HPV vaccination is a “primary prevention” tool, and both the bivalent and quadrivalent HPV vaccines have excellent safety and efficacy profiles. However, vaccination cannot eliminate the need for screening with cytology and/or HPV testing later in life, since both vaccines can protect against HPV-16/HPV-18 infection, but not protect against all high-risk HPV types. Recently, in February 2015, the US Advisory Committee on Immunization Practices (ACIP) recommended 9-valent HPV vaccine [26], a newly developed vaccine targeted against HPV-6, HPV-11, HPV-16, HPV-18, HPV-31, HPV-33, HPV-45, HPV-52, and HPV-58, as one of three HPV vaccines that can be used for routine vaccination. As HPV-16/HPV-18 are responsible for 65–70% and the five additional types (HPV-31, HPV-33, HPV-45, HPV-52, HPV-58) for about 15%, the 9-valent HPV vaccine may possibly protect against over 80% of invasive cervical cancers. Additionally, it has been reported that approximately 40–50% of CIN2/3 are caused by HPV-16/HPV-18 and 25% by HPV-31, HPV-33, HPV-45, HPV-52, or HPV-58. Further evidence on the 9-valent HPV vaccine should be accumulated worldwide, and its application is expected as a new strategy.

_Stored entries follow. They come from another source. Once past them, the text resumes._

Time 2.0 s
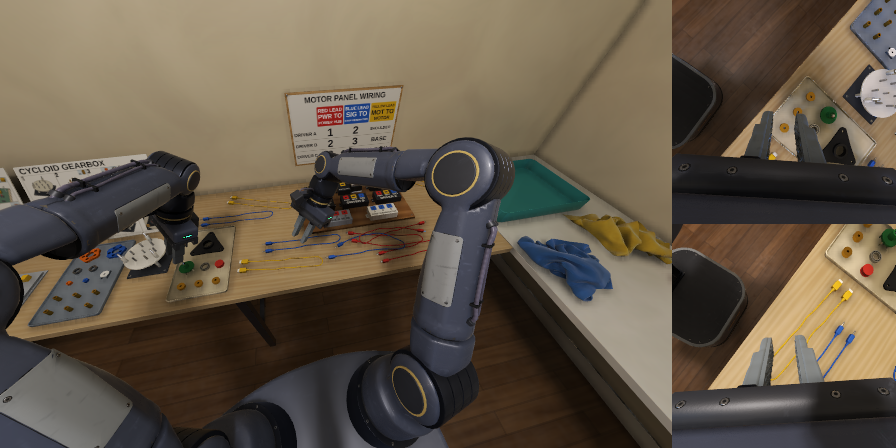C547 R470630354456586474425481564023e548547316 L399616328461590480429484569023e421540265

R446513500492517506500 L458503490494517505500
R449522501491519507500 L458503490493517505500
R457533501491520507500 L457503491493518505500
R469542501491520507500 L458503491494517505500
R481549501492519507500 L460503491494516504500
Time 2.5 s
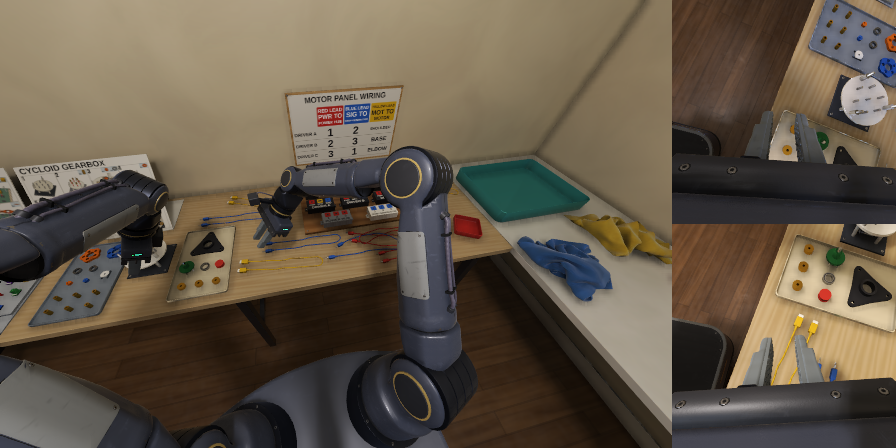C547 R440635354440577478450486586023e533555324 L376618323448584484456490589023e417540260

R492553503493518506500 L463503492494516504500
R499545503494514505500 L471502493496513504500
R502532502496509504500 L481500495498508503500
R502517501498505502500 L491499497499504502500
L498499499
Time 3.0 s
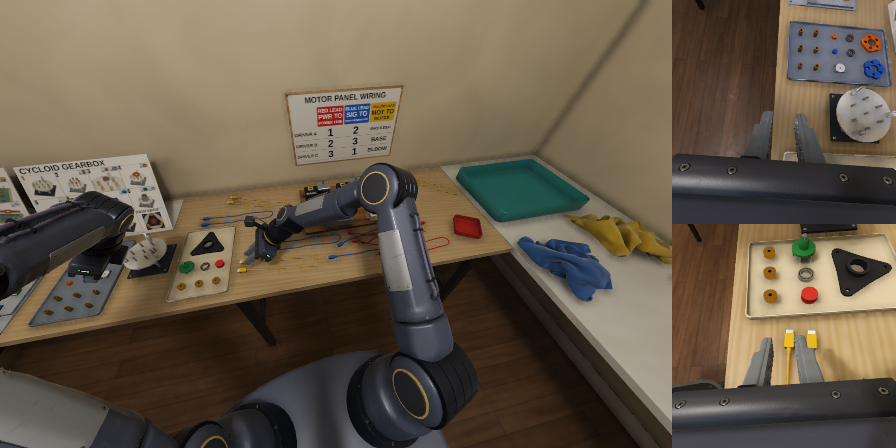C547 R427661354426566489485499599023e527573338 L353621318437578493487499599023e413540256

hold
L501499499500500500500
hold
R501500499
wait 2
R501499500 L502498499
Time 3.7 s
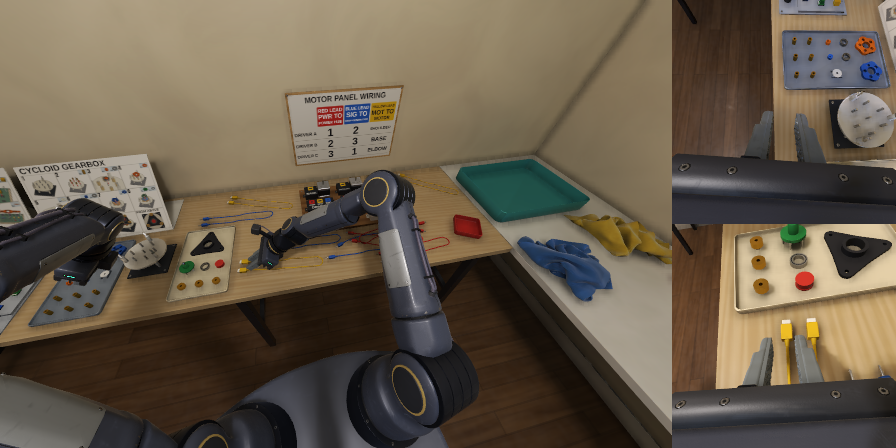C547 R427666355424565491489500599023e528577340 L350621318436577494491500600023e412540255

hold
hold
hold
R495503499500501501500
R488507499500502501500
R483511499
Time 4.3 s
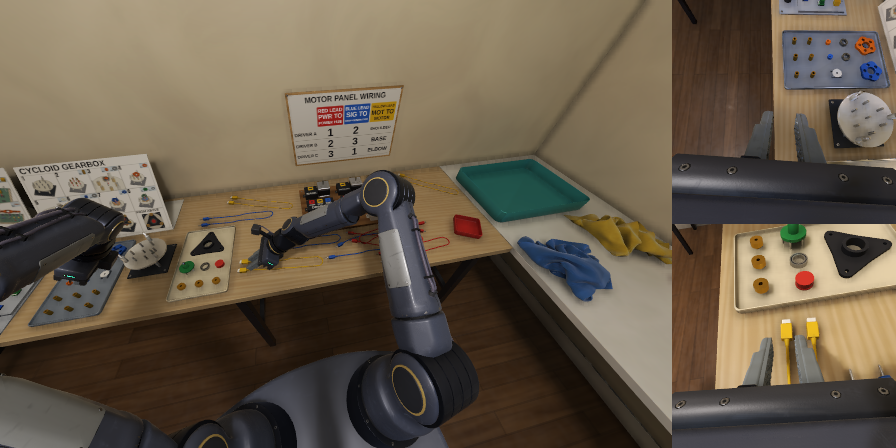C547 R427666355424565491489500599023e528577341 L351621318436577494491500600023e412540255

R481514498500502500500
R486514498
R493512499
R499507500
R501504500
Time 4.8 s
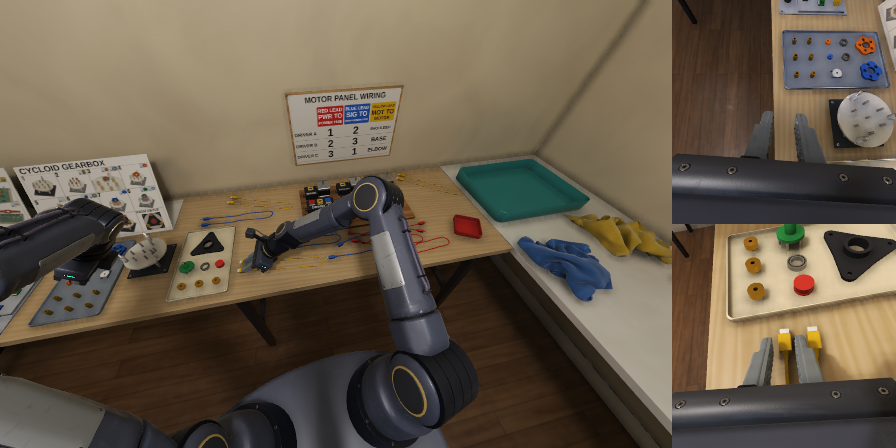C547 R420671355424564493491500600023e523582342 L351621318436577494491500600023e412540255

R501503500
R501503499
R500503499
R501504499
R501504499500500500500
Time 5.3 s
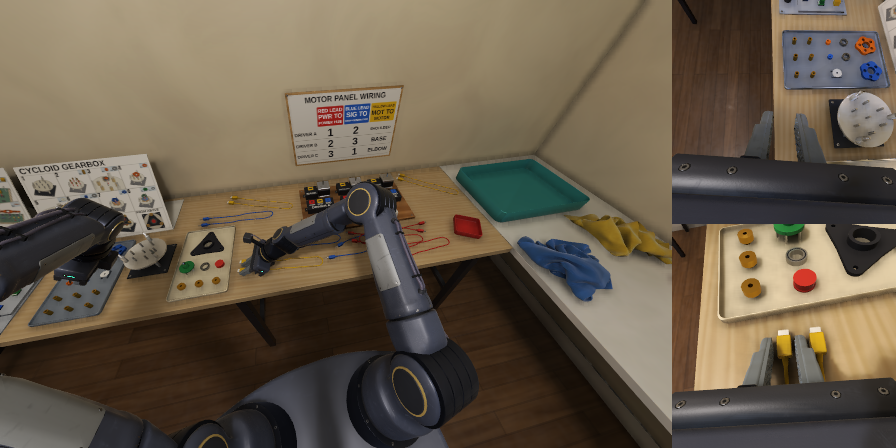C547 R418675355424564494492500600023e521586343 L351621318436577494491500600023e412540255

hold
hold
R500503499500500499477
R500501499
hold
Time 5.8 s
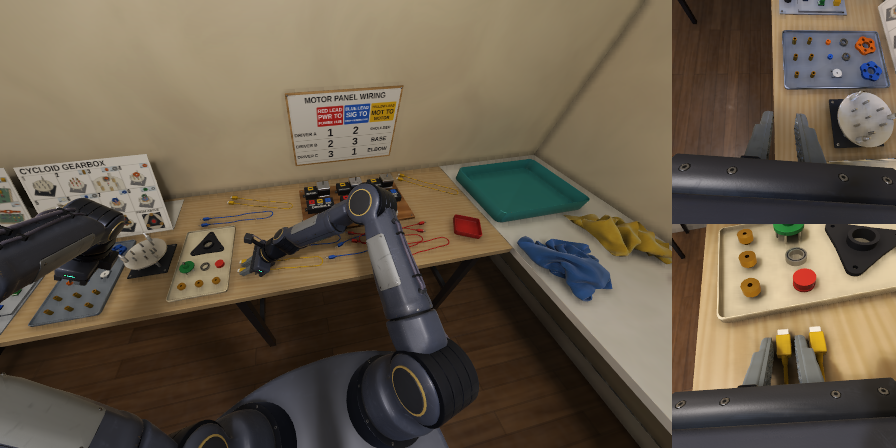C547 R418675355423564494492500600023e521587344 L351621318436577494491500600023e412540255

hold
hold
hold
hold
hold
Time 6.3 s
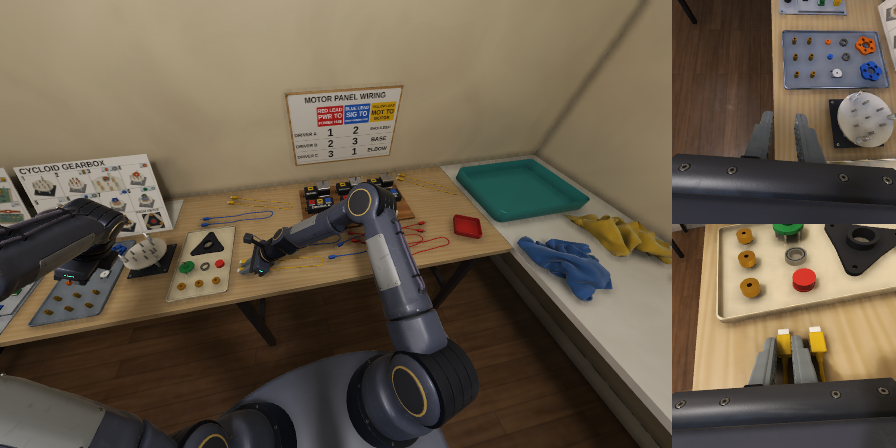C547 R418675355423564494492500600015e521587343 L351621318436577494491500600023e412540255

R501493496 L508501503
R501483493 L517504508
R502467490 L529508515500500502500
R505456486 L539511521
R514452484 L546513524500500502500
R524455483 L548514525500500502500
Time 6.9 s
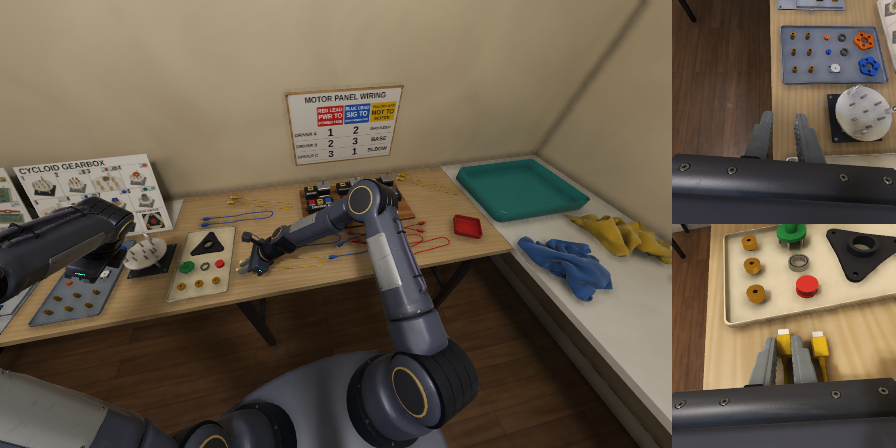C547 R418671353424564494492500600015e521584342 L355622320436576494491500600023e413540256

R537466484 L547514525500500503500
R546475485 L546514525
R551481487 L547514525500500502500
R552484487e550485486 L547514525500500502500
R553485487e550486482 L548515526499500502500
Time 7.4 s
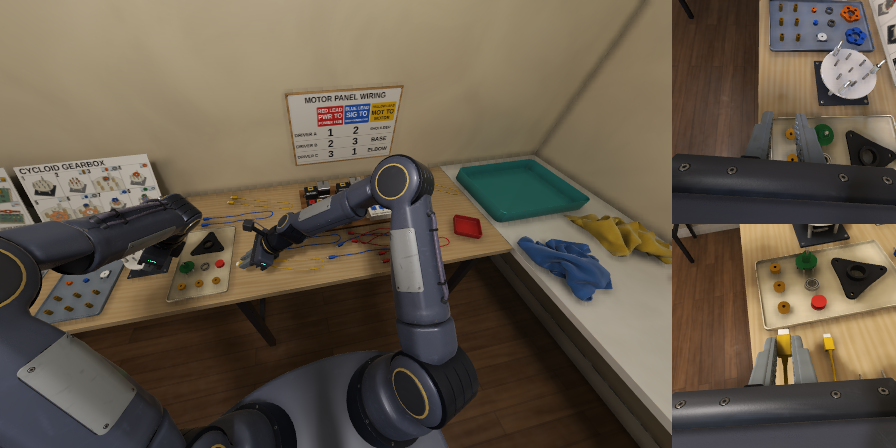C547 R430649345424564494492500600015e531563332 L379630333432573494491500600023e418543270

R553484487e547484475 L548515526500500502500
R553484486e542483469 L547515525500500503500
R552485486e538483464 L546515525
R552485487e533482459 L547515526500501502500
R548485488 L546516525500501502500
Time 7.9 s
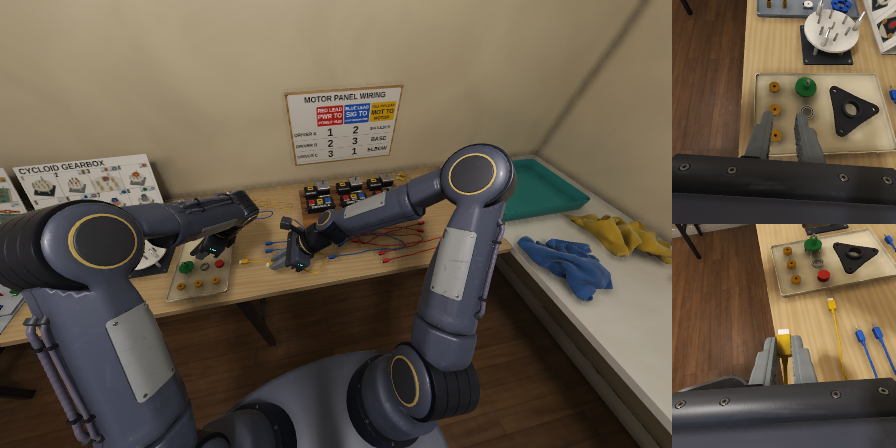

Finally, the WHO recognizes the prevention of cervical cancer and other HPV-related diseases as global public health problems and strongly recommends that HPV vaccines should be included in national immunization programs. Both HPV vaccination and cancer screening tests are indispensable for cervical cancer prevention, with a global consensus. The complete eradication of this malignant disease in the world will be realized in the near future by the further development, improvement, and widespread application of these two strategies.

Disclosure Statement

The author has no conflict of interest.